To the contrary, the examinee’s Fundamentals list says: “Thomas Aquinas – Summa Theologiae, Questions on God“.

The examinee’s list takes a particular interest in the relation between metaphysical speculation and lived human experience, in particular as that abstract speculation has concrete ethical consequences, and as it finds concrete expression in language philosophical and poetic. The “Questions on God” thus interest him for three reasons.

First, they deal with an extremely abstract, indeed nearly incomprehensible, doctrine, namely that of divine “simplicity,” yet they are placed at the beginning of an introduction to a Christian theology which at times will lead to extremely specific practical prescriptions. Moreover, even within these apparently theocentric questions, topics of obvious relevance to humanity immediately surface, such as the possibility of free will and the problem of evil. So these questions offer an excellent opportunity for considering the relationship between metaphysics and ethics. Compare the presence on the list of Augustine and Pascal.

Second, the “Questions on God,” though they set out to explain a doctrine of divine simplicity, must also set out a theory of language so that they can talk about God at all. That theory of analogical application of words drawn from human experience to the ineffable divinity is both immensely sophisticated, and immensely problematic, assuming, as it does, both that language can for the most part adequately describe “reality” and that there is a “reality” beyond language. So these questions offer a challenge both to most modern conceptions of language, and to most modern conceptions of divinity. Compare the presence on the list of Plato and Wittgenstein.

Finally, the doctrine of divine simplicity elaborated in “Questions on God” possesses an incredible elegance, and will drastically re-orient the perspective of any mind that accepts it. So it has an aesthetic and psychological importance even if the arguments for it are found inadequate.

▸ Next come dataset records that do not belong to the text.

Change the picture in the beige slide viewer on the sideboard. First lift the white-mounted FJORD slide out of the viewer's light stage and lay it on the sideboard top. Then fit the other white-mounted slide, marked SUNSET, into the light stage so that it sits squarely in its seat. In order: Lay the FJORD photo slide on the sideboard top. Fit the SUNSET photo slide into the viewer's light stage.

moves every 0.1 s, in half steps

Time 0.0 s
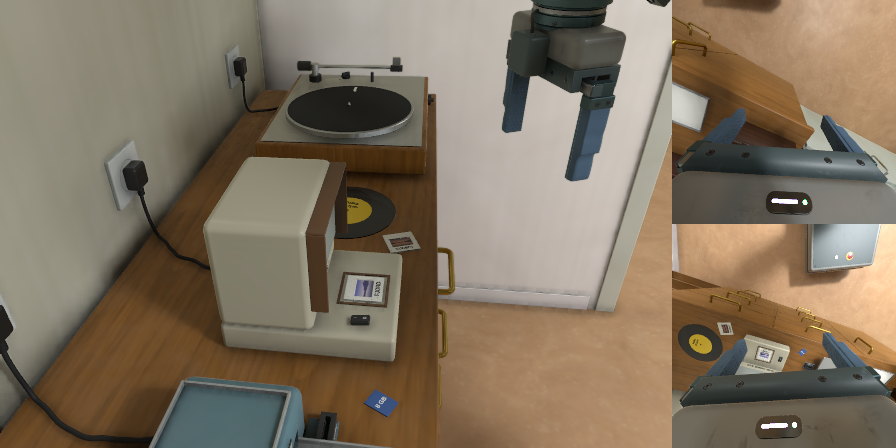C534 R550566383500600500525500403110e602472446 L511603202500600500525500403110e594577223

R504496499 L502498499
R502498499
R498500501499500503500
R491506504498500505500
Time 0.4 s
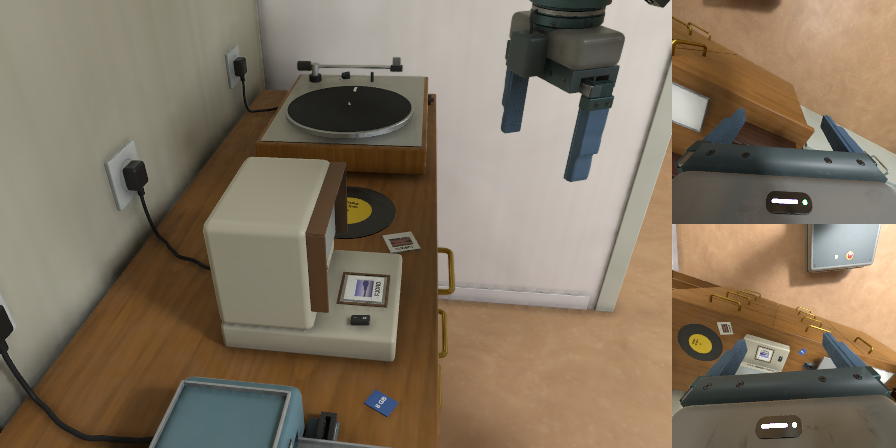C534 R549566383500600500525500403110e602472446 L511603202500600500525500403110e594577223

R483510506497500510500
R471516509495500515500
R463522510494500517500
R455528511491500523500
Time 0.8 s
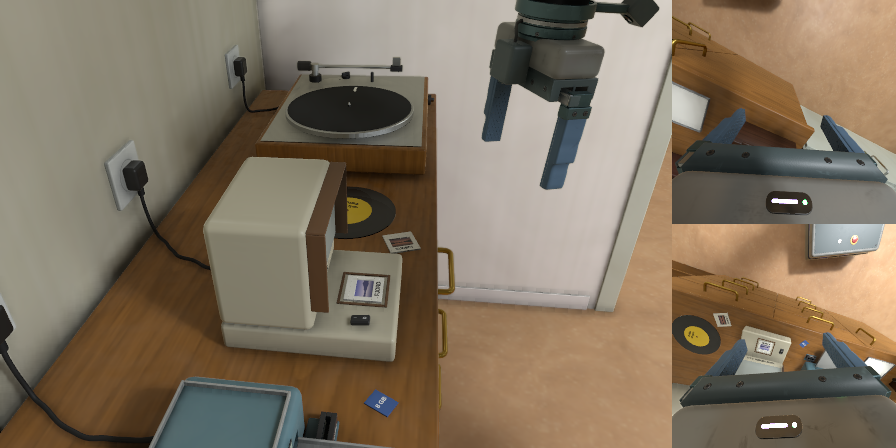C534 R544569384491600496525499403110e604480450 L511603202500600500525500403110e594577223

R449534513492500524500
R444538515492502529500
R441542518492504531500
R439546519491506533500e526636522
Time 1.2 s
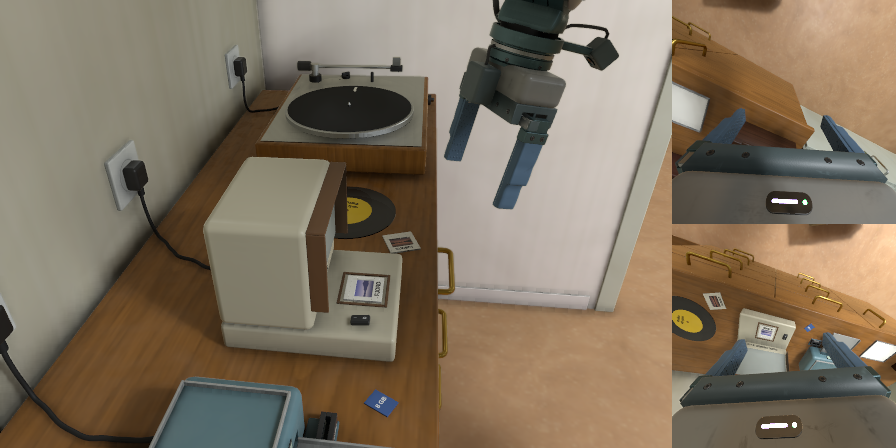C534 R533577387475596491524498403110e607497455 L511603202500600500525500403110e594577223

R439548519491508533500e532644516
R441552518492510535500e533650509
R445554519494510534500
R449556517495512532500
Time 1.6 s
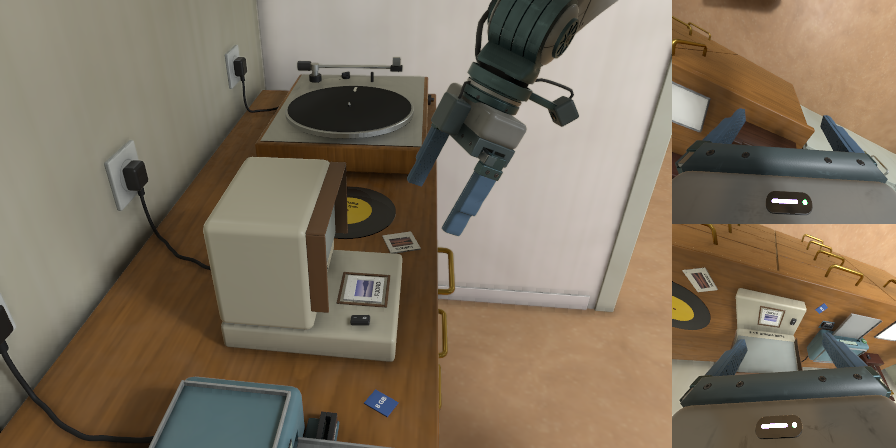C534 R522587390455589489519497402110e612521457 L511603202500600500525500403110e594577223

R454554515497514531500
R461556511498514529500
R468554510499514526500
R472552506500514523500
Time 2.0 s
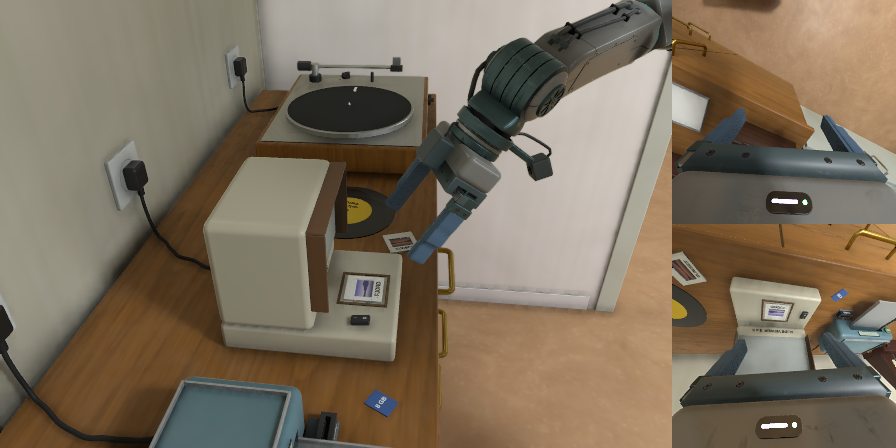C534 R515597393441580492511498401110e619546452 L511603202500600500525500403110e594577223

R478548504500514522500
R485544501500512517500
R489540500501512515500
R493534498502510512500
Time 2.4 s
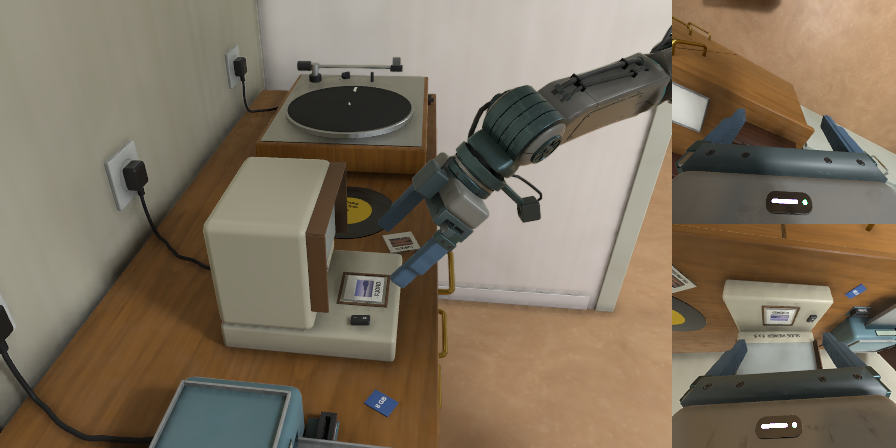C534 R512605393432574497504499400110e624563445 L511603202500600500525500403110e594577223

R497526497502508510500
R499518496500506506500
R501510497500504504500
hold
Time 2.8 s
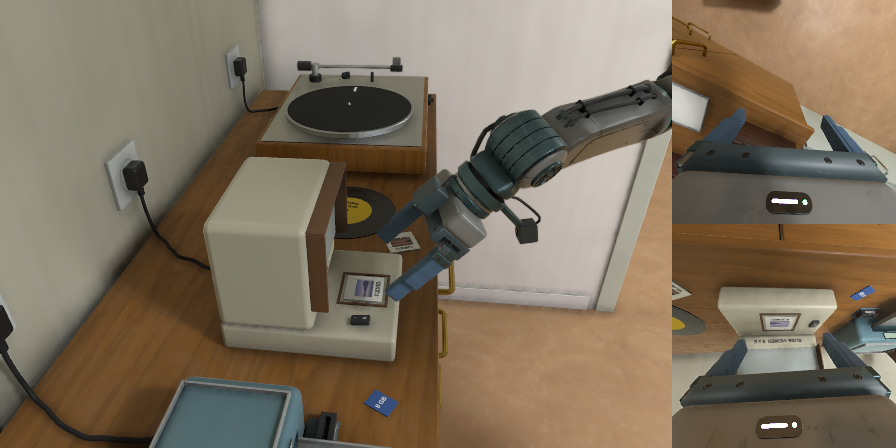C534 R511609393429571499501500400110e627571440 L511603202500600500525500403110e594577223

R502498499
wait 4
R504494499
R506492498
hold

Compare the presence on the list of Dante and Melville.

Hence:

  1. It is true that the selection of questions is not original to Thomas. However, grouping these questions together has been endorsed by Thomistic scholars Brian Davies and Brian Leftow, who have published an edition of them under the title “Questions on God.”  So this selection has at least an accidental unity, if not a substantial one. Fundamentals lists are allowed to include only portions of large works, given that the selection can be justified.
  2. The composition of previous Fundamentals exam lists ought to inform, but need not strictly determine the composition of any new Fundamentals exam list. If no work on a list had ever been included before, that would be cause for concern, but the inclusion of one or two new works need not, given that an argument can be made for the fundamental nature of the works included.